The native warriors, “in the greatest numbers … came out against us with an enormous shout and much determination,” wrote Miguel de Estete. With their backs against the city and the experienced General Quisquis in charge, the northern army fought fiercely, driving the Spaniards back in an onslaught of sling-fired stones, arrows, and battering mace clubs. “They killed three of our horses, including my own, and that had
cost me 1,600
castellanos
,” wrote the notary Juan Ruiz de Arce, “and they wounded many Christians.”
*
Protected by their armor and fighting from their mobile platforms, however, the Spaniards exacted a tremendous toll; hundreds of natives fell that day in fighting that continued until late in the afternoon with human limbs and no doubt even heads lying on the ground after having been severed with sharpened steel. The Spaniards, by comparison, with stones and mace heads bouncing off their steel armor, no doubt received wounds, but they didn’t suffer a single mortality; fighting on fairly level ground, they were able to rely alternately upon the battering ram effect of their horses and also upon their horses’ greater speed. If one Spaniard were in trouble, others on horseback would charge toward him. If the Spaniards needed to escape a difficult situation, then they spurred their horses and were able to outrun even the fastest of native warriors. Late that day, Francisco Pizarro and the rest of his troops arrived, but only after the Spanish cavalry force and Quisquis’s troops had ceased their fighting. With darkness now falling, the Inca and Spanish forces camped within sight of each other, the native campfires illuminating a nearby hillside. Wrote Sancho de la Hoz:
[The Spaniards] set up their camp on a plain and the Indians stayed an harquebus-shot away on a slope until midnight, [continuously] shouting. The Spaniards spent all night with their horses saddled and bridled. The next day, at the crack of dawn, the Governor organized the foot soldiers and the cavalry, and he headed off on the road to Cuzco in good order … having been warned and believing that the enemy would come to attack them on the road.
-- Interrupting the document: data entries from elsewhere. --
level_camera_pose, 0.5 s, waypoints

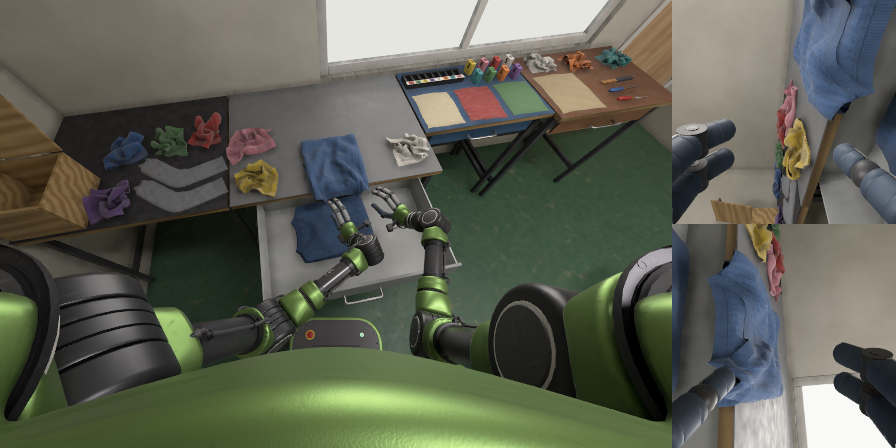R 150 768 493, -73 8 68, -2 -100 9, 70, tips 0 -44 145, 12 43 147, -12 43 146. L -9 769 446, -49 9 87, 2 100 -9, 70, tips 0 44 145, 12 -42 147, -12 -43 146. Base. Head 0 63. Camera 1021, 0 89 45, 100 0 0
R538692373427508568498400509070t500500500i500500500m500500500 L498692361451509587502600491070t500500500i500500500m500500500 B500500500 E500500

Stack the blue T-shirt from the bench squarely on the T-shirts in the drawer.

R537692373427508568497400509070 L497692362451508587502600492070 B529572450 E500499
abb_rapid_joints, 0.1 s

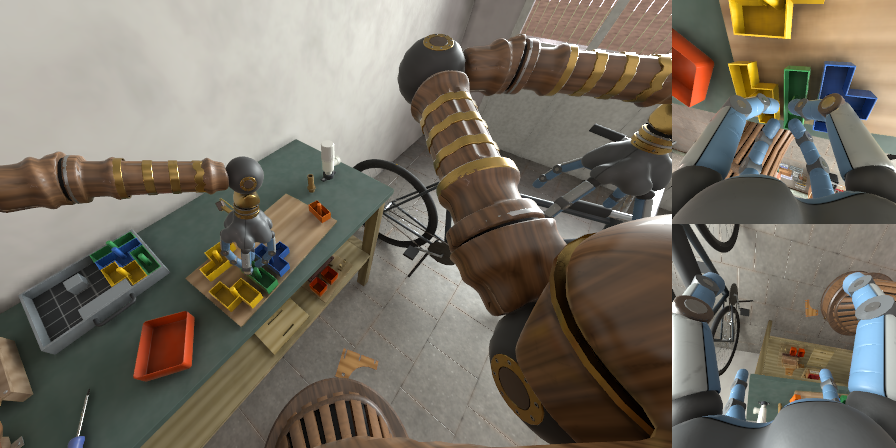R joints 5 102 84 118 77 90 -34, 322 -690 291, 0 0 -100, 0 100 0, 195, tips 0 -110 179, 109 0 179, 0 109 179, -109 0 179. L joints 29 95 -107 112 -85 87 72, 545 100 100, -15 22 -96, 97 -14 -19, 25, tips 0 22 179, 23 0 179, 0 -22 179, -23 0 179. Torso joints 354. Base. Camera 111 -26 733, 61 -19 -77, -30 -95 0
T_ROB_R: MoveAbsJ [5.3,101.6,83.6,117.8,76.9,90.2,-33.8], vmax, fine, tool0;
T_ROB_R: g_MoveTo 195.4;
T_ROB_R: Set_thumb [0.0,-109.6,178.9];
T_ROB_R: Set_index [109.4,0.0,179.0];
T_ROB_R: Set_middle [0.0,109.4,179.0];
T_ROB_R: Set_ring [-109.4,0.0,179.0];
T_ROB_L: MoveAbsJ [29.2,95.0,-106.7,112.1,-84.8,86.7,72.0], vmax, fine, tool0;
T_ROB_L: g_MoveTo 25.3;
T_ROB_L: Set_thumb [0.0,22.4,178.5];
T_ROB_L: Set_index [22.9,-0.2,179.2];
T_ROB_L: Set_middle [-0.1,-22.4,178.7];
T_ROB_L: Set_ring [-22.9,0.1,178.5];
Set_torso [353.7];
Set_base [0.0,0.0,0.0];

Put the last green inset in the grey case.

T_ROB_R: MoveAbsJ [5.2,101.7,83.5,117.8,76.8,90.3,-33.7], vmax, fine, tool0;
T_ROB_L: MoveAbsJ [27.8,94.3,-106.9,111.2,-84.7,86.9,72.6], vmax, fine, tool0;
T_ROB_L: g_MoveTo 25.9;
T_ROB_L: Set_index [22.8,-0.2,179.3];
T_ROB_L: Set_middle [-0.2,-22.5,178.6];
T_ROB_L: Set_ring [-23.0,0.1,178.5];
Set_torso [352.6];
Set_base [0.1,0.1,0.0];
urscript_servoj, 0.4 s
“We began marching towards the city,” wrote Ruiz de Arce, now forced to walk after the loss of his horse, “with a lot of fear, thinking that the Indians were waiting for us at its entrance. And so we … entered the city, which [no longer] had
defenders.” Apparently realizing that on level ground his native troops, although numerous, were no match for the mounted Spaniards, General Quisquis had decided to save his army to fight another day. Just after midnight, Quisquis had given the order for his troops to retreat and to give up the fight for Cuzco. They did so quietly, leaving their campfires lit behind them to fool the Spaniards into thinking that they were still there. The next day, at around noon, the Spaniards marched victoriously into the city. “The Governor and his troops entered that great city of Cuzco,” wrote Sancho de la Hoz, “without any other resistance or battle on Friday, at the hour of high Mass, on the fifteenth day of the month of November of the year of the birth of our Savior and Redeemer, Jesus Christ, 1533.”
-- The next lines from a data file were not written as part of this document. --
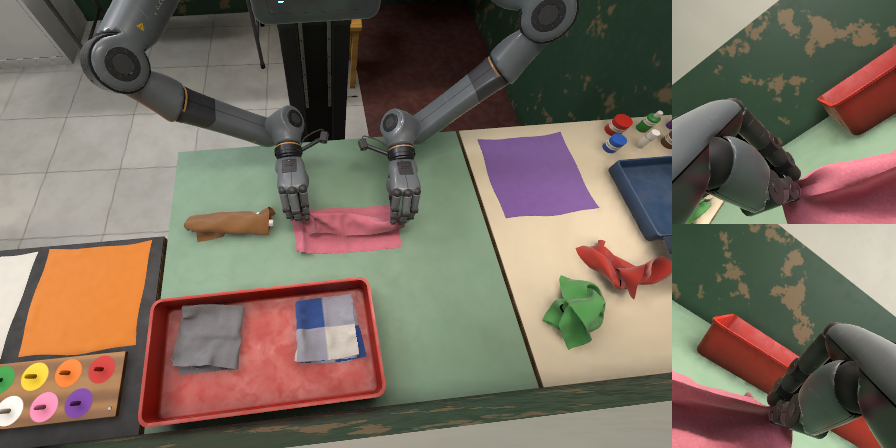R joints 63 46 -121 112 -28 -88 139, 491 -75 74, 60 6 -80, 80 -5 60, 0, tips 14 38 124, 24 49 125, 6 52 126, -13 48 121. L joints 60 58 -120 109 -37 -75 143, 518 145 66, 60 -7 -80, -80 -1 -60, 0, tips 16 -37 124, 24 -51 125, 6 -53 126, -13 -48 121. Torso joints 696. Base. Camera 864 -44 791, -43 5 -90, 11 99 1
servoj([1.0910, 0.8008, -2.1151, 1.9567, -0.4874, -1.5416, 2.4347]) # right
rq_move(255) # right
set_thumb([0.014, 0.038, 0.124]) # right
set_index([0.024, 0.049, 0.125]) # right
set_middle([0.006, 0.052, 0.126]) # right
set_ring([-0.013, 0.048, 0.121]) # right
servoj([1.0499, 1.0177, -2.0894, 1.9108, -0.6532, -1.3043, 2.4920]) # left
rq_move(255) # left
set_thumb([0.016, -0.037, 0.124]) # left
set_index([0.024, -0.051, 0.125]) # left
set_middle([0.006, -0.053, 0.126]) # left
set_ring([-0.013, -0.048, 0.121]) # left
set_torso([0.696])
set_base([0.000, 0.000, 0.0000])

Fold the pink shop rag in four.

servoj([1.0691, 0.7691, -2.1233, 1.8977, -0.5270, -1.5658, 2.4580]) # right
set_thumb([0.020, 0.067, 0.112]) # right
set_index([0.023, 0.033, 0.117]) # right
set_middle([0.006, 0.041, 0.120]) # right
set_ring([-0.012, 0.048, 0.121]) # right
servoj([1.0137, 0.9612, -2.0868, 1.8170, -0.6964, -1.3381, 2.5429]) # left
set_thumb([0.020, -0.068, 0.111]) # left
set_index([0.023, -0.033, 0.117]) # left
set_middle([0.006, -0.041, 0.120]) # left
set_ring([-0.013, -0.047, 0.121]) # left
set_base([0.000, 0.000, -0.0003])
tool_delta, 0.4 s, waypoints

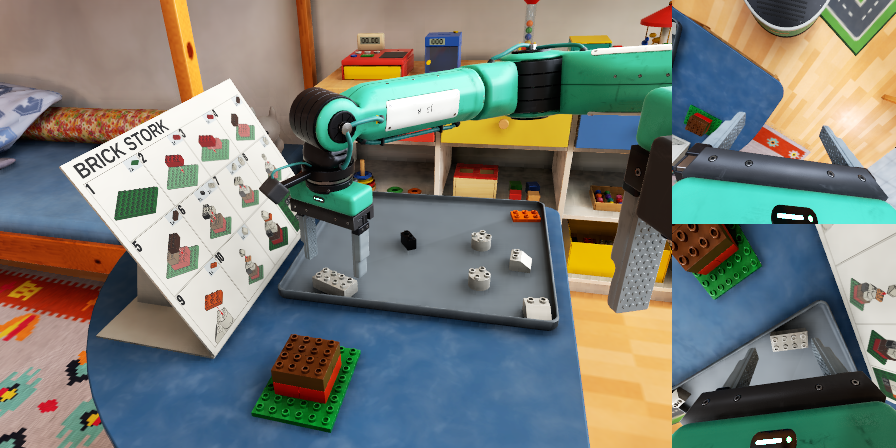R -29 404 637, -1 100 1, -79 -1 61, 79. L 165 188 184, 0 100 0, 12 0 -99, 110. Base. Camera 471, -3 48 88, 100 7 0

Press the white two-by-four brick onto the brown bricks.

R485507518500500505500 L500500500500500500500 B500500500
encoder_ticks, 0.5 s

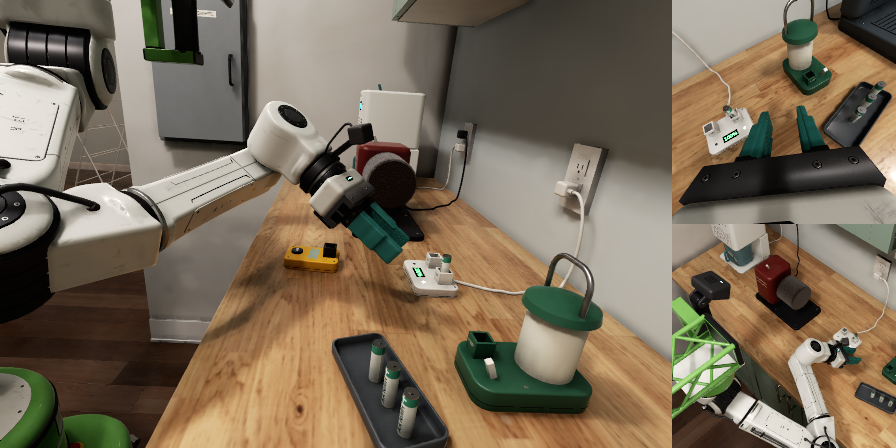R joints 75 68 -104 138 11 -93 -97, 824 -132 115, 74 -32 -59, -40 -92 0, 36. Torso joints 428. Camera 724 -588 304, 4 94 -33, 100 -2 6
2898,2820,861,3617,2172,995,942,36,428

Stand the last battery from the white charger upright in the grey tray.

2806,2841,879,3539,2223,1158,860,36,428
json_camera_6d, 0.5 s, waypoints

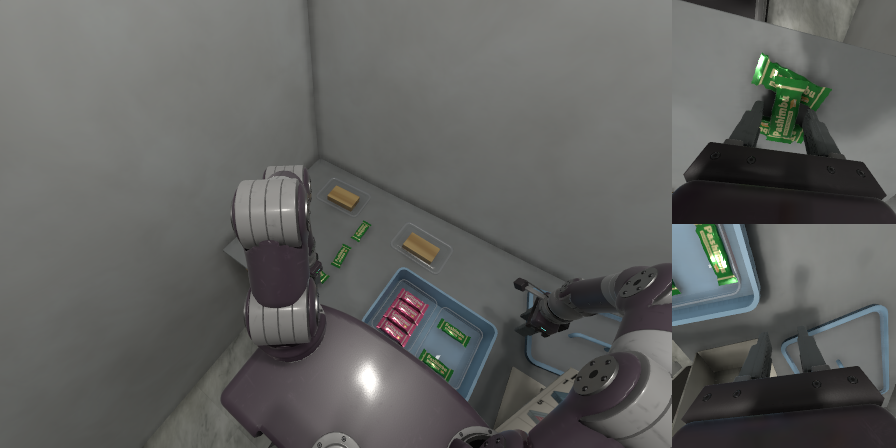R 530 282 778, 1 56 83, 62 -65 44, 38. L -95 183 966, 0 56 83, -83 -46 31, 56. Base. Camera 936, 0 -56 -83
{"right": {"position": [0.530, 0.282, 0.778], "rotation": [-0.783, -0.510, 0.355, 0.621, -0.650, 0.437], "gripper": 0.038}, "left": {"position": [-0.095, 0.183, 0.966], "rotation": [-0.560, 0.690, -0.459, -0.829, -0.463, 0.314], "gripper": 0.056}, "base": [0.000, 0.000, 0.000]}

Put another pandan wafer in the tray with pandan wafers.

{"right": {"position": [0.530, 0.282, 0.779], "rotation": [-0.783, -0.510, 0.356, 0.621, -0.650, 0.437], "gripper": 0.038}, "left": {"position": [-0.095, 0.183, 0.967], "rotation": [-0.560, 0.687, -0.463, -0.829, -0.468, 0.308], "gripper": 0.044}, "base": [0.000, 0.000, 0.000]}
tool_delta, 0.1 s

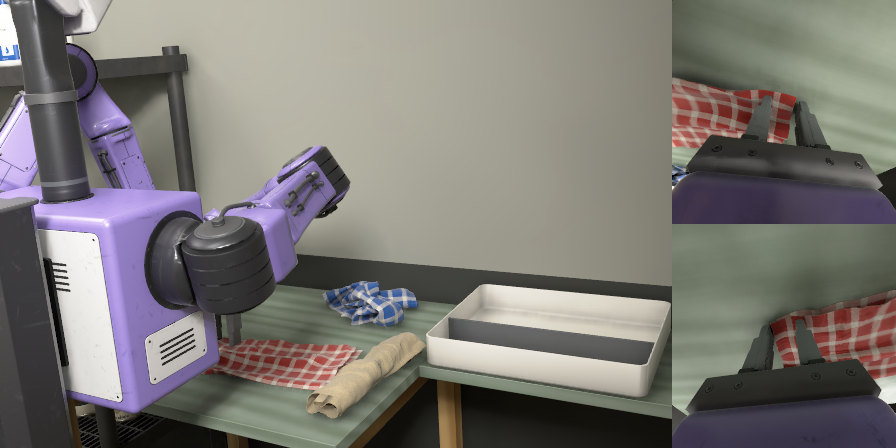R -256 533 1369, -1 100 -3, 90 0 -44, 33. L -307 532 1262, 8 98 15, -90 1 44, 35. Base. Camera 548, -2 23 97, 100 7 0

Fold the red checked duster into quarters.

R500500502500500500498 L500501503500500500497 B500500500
As the Spaniards marched and rode cautiously in full battle order, the city’s inhabitants turned out onto the stone paved streets to watch them. It had only been that morning that the surprised citizens had learned that the northern army from Quito, which had occupied the city for the last year, had suddenly melted away and was now nowhere to be found. The citizens already knew, of course, that Atahualpa—the emperor whose generals had seized the capital and had killed their ruler, Huascar—was dead and had been executed by the same group of foreigners who were now entering their city. More than a few of them were surprised, however, to see Manco Inca, the young prince who most of them had not seen in a year, walking with the strange bearded men and surrounded by giant animals that made guttural noises and that none of the city’s inhabitants had ever seen before. Manco was obviously very much alive and through his behavior and speech the young prince made it known that the foreigners were friendly, not dangerous, and that they were to be treated as honored guests. For the weary inhabitants of Cuzco, the sudden disappearance of the hated northern army came as a relief. The question no doubt uppermost in their minds now, however, was—who were these strangers and why had they come?
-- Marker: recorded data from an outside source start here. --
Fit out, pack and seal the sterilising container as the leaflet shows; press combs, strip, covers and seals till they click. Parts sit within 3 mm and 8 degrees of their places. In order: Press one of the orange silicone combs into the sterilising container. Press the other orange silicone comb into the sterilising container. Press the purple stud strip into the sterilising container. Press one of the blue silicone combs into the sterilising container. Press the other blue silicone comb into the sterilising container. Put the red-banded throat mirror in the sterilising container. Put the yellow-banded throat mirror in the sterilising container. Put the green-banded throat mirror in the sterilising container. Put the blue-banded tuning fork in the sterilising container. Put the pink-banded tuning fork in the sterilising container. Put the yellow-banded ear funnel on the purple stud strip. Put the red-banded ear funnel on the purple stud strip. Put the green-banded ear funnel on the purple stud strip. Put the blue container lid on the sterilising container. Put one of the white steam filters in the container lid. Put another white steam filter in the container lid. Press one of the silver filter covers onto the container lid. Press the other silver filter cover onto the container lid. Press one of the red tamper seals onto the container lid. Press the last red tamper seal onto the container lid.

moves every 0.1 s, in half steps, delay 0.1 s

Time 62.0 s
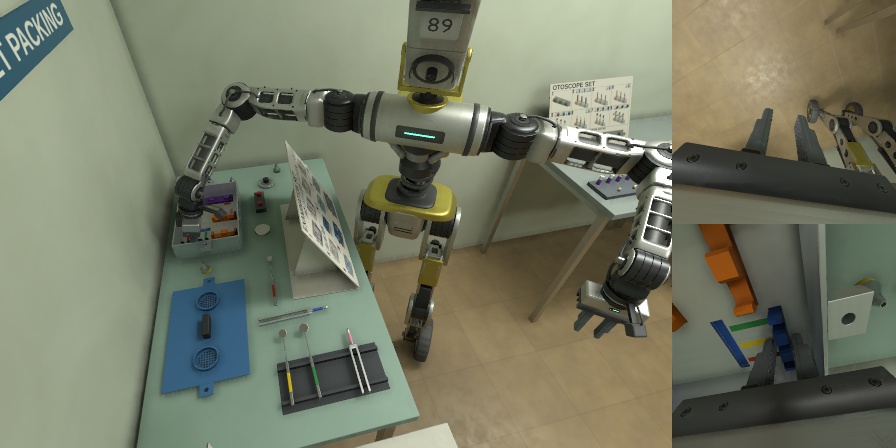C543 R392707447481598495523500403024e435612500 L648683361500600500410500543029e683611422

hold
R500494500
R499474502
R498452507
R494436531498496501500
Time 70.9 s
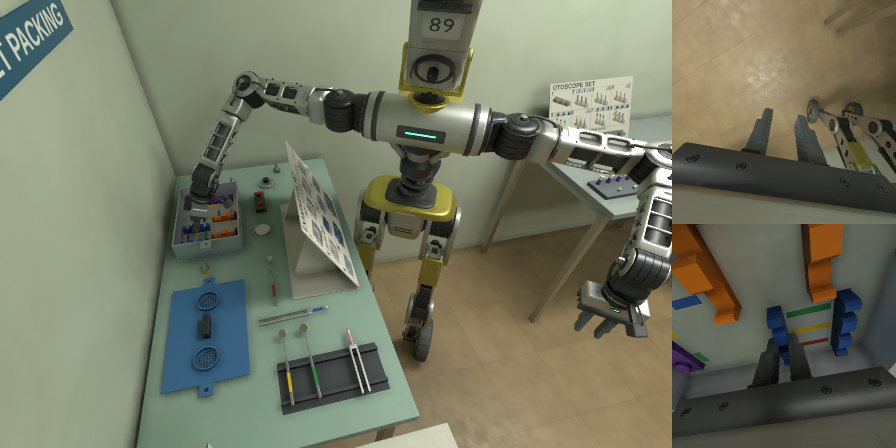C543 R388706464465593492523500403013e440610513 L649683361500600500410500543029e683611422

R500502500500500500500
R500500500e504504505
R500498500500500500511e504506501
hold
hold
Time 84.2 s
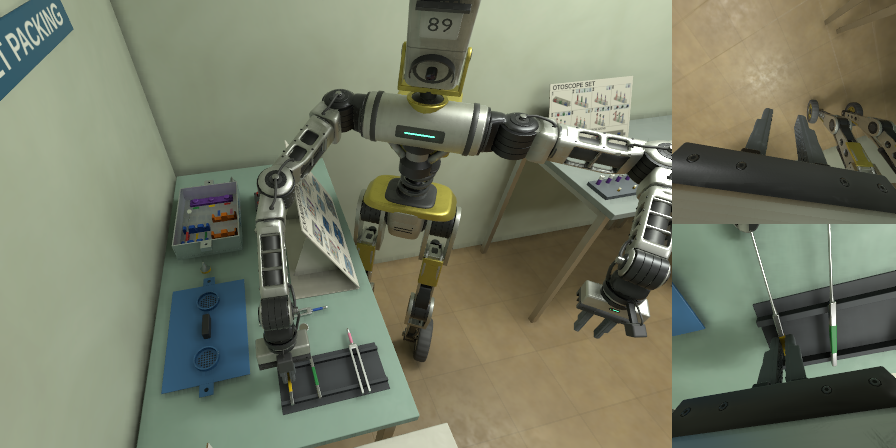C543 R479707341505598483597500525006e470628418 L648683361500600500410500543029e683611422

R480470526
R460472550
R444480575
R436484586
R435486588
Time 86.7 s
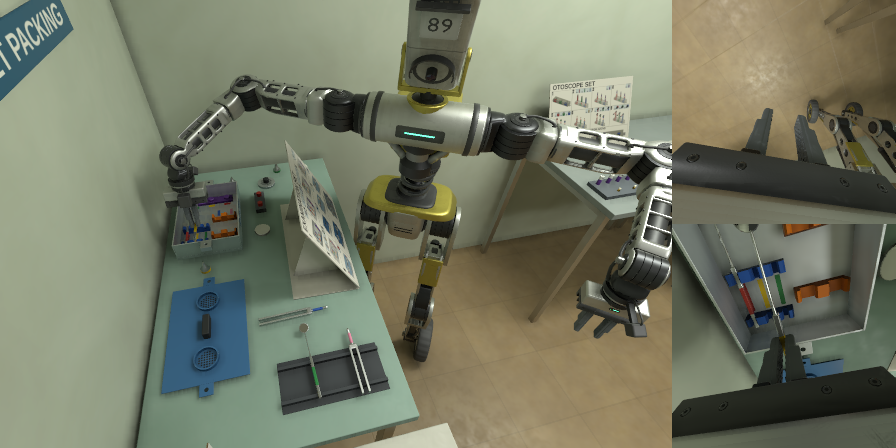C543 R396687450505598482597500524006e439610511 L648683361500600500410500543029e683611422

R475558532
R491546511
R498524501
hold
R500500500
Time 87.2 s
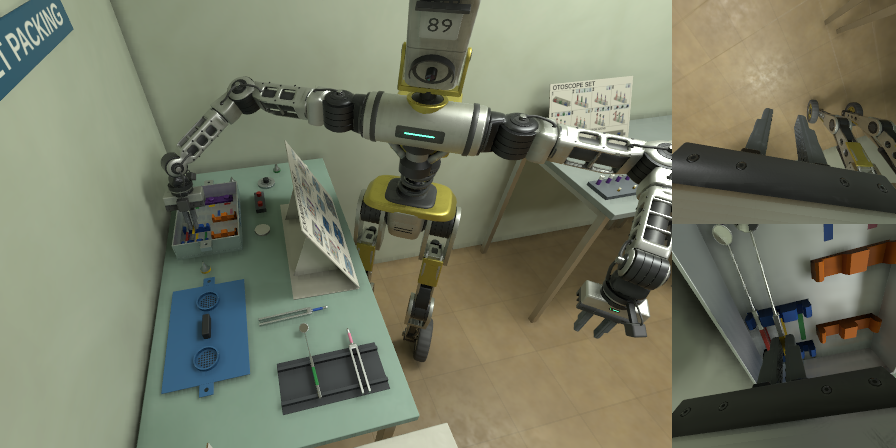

For Pizarro and his men, their entry into the capital was a military triumph, the culmination of a long and difficult journey that had begun nearly three years earlier, when they had first set off from Panama. And although the Spaniards may not have been welcomed on this, their first day, with the Inca equivalent of rose petals, clearly their strategy of allying themselves with Huascar’s faction and of presenting themselves as liberators, not as occupiers, was so far paying dividends. The city’s inhabitants stood quietly
in the streets, well dressed in colorfully patterned cotton or alpaca tunics and with sandals on their feet. None of them appeared to be carrying weapons. To their relief, the Spaniards found that not a single sword had to be unsheathed nor a single harquebus ball fired. For the rank-and-file conquistador, their unopposed march into the finest city any of them had ever seen in the New World seemed nothing short of miraculous. “The Spaniards who have taken part in this enterprise are amazed by what they have done,” wrote Sancho de la Hoz. “When they begin to think about it, they can’t imagine how they can still be alive or how they were able to survive such hardships and such long periods of hunger.” “We entered [the city] without meeting resistance,” wrote Miguel de Estete, “for the natives received us with goodwill.”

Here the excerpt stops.